I got rejected from Cornell, accepted to Columbia SEAS, CMU, Duke, Northwestern, Brown,...
Please advise me where to go with a preliminary interest in engineering!
| By Dts (Dts) on Tuesday, April 15, 2003 - 01:02 am: Edit |
does anyone know where i can find Mechanical Engineering Technology rankings? it is supposed to be a completely differnt major from Mechanical Engineering..
anybody know how purdue and calpoly's programs are for MET? thanks
| By Kk02 (Kk02) on Tuesday, April 15, 2003 - 02:41 am: Edit |
bump
| By Gangsta (Gangsta) on Tuesday, April 15, 2003 - 02:36 pm: Edit |
The best engineering schools in terms of facilities, professor education/reputation, cost, and opportunities available for grads is Cornell engineering, Carnegie Mellon (CMU), Rensselaer Polytechnic Institute (RPI), MIT, Caltech, UMICH, and UIUC. Hands down for a great education these schools will get you into the top grad schools and a top position in research/industry. I would say that although MIT/Caltech are well known, they are not necessarily better than some of their classmates: CMU, RPI, Cornell. ALL of them will equally provide you with the best education. There isn't much difference between these schools in terms of education, research opportunities, facilities.

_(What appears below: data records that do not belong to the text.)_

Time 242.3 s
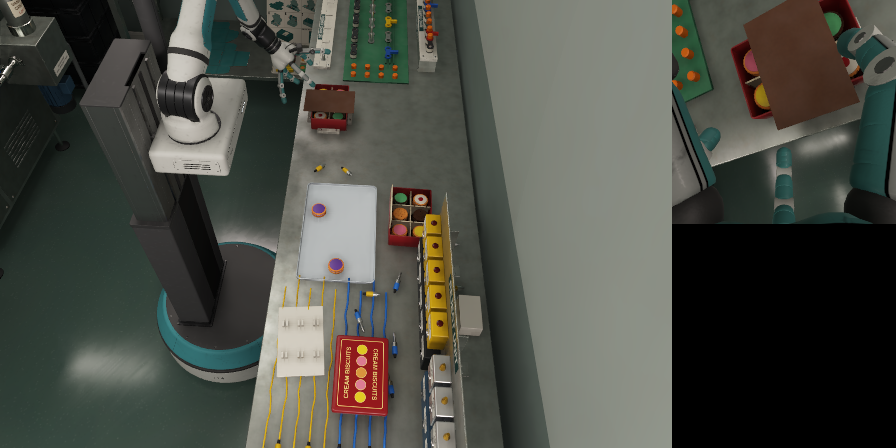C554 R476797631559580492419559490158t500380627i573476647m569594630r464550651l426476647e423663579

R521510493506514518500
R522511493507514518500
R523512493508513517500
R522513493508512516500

| By Emeraldkity4 (Emeraldkity4) on Tuesday, April 15, 2003 - 02:48 pm: Edit |
I just wanted to add that my brother has an EE degree from university of colorado at Co Springs which isn't the most competitive of schools, and he has a great job starting at $100K + in R & D.

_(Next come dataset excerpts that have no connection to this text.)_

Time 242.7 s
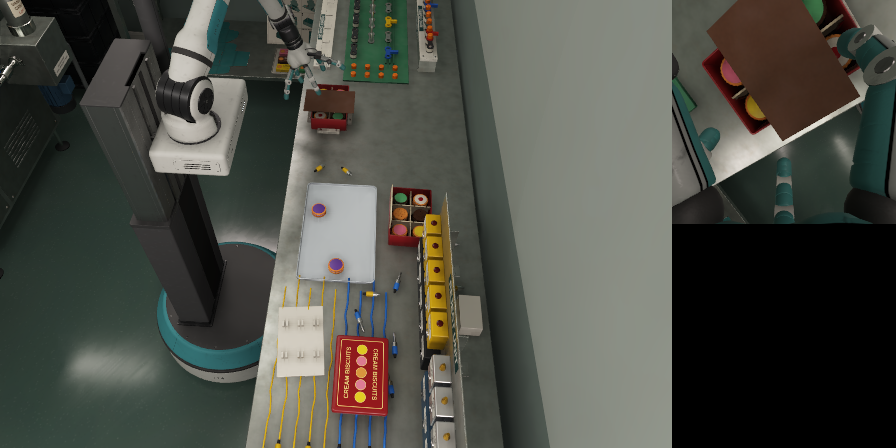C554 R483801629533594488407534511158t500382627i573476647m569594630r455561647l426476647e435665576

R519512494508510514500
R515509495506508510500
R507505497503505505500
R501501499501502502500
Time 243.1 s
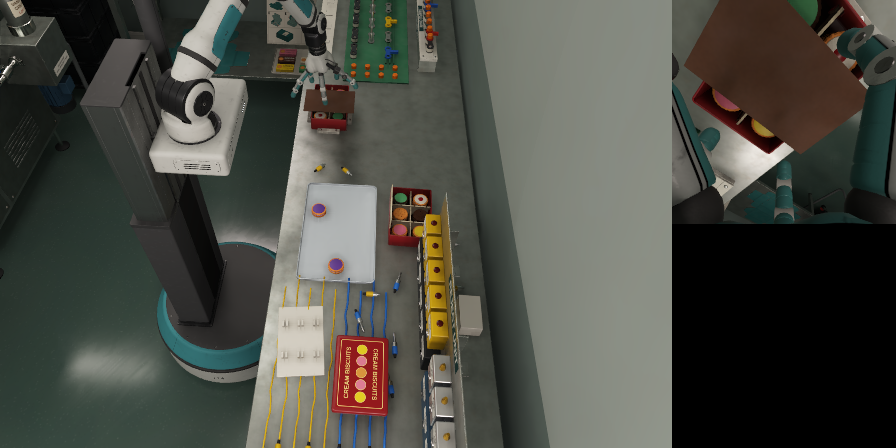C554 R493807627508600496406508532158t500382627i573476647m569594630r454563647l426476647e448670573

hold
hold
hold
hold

Its just one of those fields I guess.
| By Gamezo (Gamezo) on Monday, June 02, 2003 - 12:31 am: Edit |
Hi, I'm trying to find a good school for Electrical/Computer Engineering for a transfer student. I live in Calfirnia, LA to be specific. Any help would be greatly appreciated.
| By Niprt (Niprt) on Thursday, June 19, 2003 - 10:13 pm: Edit |
I'm looking for a good structural engineering school (possibly with business or architecture classes). I live in CA and I'm hoping to stay on the west cost or as close as I can get. Any Ideas?
| By Studiousvegetar (Studiousvegetar) on Wednesday, July 16, 2003 - 10:56 pm: Edit |
Thanks for the input.
| By Ticko1977 (Ticko1977) on Sunday, March 07, 2004 - 09:57 pm: Edit |
hi, i live in miami , and i want to go to an engineering school, electrical engineering to be specific, but within the state , so i have like 3 choices. university of miami, florida international university and university of south florida. which do you recommend?